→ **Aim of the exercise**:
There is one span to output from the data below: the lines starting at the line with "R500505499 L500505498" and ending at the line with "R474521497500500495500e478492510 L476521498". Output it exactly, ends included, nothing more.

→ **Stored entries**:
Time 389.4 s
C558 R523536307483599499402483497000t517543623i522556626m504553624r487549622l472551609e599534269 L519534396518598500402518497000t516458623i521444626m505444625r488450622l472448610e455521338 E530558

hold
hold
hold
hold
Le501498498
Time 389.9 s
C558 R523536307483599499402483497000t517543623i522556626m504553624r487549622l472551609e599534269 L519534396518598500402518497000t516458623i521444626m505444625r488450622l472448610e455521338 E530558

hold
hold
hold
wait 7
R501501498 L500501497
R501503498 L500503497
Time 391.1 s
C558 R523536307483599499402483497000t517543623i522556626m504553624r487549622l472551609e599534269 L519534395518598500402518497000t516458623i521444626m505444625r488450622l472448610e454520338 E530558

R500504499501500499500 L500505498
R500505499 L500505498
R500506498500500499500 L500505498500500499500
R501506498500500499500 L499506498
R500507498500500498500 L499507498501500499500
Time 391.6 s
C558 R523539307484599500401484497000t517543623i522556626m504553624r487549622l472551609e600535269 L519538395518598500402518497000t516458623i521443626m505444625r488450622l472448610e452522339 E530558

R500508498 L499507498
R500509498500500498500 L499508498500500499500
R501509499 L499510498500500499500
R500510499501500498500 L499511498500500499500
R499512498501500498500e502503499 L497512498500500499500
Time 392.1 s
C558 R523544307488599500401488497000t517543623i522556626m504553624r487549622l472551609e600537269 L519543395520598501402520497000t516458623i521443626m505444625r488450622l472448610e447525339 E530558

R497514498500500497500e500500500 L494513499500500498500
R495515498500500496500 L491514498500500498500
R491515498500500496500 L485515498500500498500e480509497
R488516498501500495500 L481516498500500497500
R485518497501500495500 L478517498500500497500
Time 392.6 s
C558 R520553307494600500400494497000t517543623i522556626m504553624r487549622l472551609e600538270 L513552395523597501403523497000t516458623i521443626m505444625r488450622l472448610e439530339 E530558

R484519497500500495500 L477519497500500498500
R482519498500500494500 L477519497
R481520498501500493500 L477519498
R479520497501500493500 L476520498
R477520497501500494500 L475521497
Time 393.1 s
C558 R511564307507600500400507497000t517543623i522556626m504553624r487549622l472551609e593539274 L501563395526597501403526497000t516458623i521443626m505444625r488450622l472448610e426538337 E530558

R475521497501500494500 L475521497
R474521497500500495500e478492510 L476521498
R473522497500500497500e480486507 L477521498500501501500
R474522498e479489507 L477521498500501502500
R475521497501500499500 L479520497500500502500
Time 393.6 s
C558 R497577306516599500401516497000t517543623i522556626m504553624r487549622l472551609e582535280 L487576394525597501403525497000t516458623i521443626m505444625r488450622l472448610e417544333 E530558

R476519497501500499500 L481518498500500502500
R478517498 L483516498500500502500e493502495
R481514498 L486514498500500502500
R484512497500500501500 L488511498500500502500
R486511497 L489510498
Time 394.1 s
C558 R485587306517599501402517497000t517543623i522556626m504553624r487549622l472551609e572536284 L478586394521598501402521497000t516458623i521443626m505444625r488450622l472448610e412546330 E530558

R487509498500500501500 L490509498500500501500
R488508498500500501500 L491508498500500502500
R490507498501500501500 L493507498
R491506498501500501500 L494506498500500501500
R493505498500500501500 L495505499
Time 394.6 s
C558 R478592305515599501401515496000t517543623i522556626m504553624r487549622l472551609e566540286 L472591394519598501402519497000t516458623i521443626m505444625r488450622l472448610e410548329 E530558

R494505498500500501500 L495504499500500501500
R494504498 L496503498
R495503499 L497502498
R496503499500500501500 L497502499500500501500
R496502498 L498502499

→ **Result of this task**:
R500505499 L500505498
R500506498500500499500 L500505498500500499500
R501506498500500499500 L499506498
R500507498500500498500 L499507498501500499500
Time 391.6 s
C558 R523539307484599500401484497000t517543623i522556626m504553624r487549622l472551609e600535269 L519538395518598500402518497000t516458623i521443626m505444625r488450622l472448610e452522339 E530558

R500508498 L499507498
R500509498500500498500 L499508498500500499500
R501509499 L499510498500500499500
R500510499501500498500 L499511498500500499500
R499512498501500498500e502503499 L497512498500500499500
Time 392.1 s
C558 R523544307488599500401488497000t517543623i522556626m504553624r487549622l472551609e600537269 L519543395520598501402520497000t516458623i521443626m505444625r488450622l472448610e447525339 E530558

R497514498500500497500e500500500 L494513499500500498500
R495515498500500496500 L491514498500500498500
R491515498500500496500 L485515498500500498500e480509497
R488516498501500495500 L481516498500500497500
R485518497501500495500 L478517498500500497500
Time 392.6 s
C558 R520553307494600500400494497000t517543623i522556626m504553624r487549622l472551609e600538270 L513552395523597501403523497000t516458623i521443626m505444625r488450622l472448610e439530339 E530558

R484519497500500495500 L477519497500500498500
R482519498500500494500 L477519497
R481520498501500493500 L477519498
R479520497501500493500 L476520498
R477520497501500494500 L475521497
Time 393.1 s
C558 R511564307507600500400507497000t517543623i522556626m504553624r487549622l472551609e593539274 L501563395526597501403526497000t516458623i521443626m505444625r488450622l472448610e426538337 E530558

R475521497501500494500 L475521497
R474521497500500495500e478492510 L476521498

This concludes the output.